Pero aquel dolor mental y físico se fue haciendo más palpable y continuo. Hubo días en que deseaba tomar a cualquier mujer que se le cruzara por delante. Abrazarlas, ocultarse en sus cabellos y entrelazar sus manos eran tentaciones diarias, las que se dibujaban como torbellinos en sus pensamientos. Para Gabriel toda su vida se resumía en una especie de autoexilio, donde la voluntad y el control eran difíciles de mantener. Quizá todo se debía al miedo. A un profundo y constante desasosiego, el que coartaba cualquier atisbo de espontaneidad. Gabriel temía extraviarse en un cuerpo ajeno, pero desconfiaba más en dejarse engullir por una mente ajena. Esto lo obligó a ocultarse, a disfrazar su alma y, en definitiva, a cargar con un alma deseosa por gritar, la que era continuamente silenciada.

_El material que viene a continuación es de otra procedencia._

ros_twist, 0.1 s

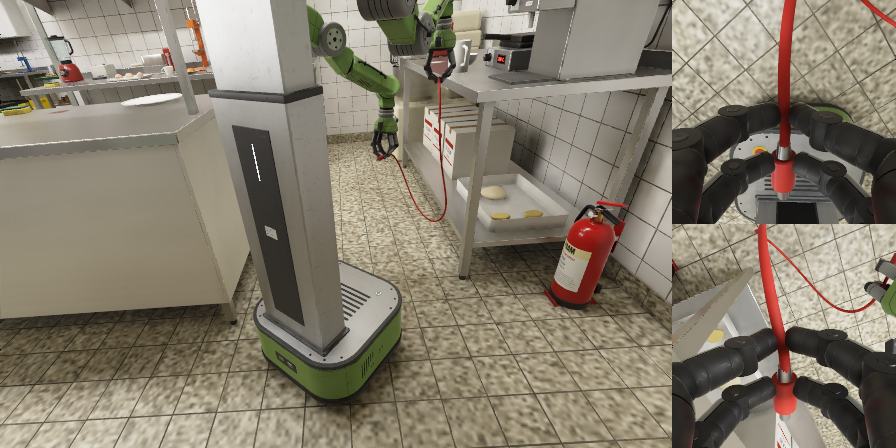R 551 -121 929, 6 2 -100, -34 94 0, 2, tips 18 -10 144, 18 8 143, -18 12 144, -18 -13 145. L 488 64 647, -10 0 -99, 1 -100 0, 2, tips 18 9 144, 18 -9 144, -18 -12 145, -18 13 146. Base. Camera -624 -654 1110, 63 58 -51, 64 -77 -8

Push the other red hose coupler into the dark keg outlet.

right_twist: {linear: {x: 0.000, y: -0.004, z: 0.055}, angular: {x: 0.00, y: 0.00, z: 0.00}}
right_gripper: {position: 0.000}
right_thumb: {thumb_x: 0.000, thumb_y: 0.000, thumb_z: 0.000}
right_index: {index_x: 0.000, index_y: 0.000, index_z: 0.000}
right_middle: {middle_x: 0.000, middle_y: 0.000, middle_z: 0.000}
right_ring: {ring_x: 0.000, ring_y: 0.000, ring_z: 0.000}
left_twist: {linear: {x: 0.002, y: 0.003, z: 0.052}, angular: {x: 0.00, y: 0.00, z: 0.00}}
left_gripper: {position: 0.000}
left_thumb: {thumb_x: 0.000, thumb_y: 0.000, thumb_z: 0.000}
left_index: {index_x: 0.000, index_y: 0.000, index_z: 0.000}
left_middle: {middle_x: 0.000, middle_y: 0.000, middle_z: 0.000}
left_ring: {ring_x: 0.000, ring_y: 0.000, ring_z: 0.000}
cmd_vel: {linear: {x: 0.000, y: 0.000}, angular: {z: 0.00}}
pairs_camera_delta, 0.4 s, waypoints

Había días en que la soledad que lo acompañaba podía llegar a ser tan suave, helada y tierna como la hoja de un cuchillo sobre la espalda. Él pensaba que eso se debía a la costumbre; señora porfiada que se anidaba solapadamente detrás de sus ojos, para nuevamente dejarlo mudo en la indiferencia.
No todo siempre fue así. En más de alguna oportunidad, Gabriel se dejó llevar y encantar por labios carnosos y cuellos perfumados. Trató de convivir, de compartir, de amar y de sentir. En ciertos días se sentía más osado. Le gustó beber del néctar que ofrecían las mujeres que alguna vez estuvieron en sus brazos. Hubo oportunidades en que se sintió muy cómodo, casi en un paraíso donde caminaba desnudo a través de caricias y abrazos. Pero tarde o temprano un sentimiento de incomodidad volvía a fraguarse. Era la costumbre que traía consigo a la soledad. También eran la independencia y la autenticidad, propia y genuina, que preguntaban por Gabriel. Sentía que no podía abandonarlas. Además, las dueñas de aquellas manos, piernas y labios terminaban por ahogarlo. Sufría porque las amaba y a la vez, las despreciaba o eso pretendía. Si hay algo que molestaba a Gabriel era la pérdida de su espacio. No le gustaba la dependencia y menos anularse en la voluntad de sus escasas conquistas. Inventó excusas para alejarse de ellas. También buscó distracciones que calmaran su nerviosismo. Se hacía la idea de que nada había pasado, ya que trataba de imaginar que fue un sueño o una trampa imaginaria que le arrojaba malintencionadamente su inteligencia.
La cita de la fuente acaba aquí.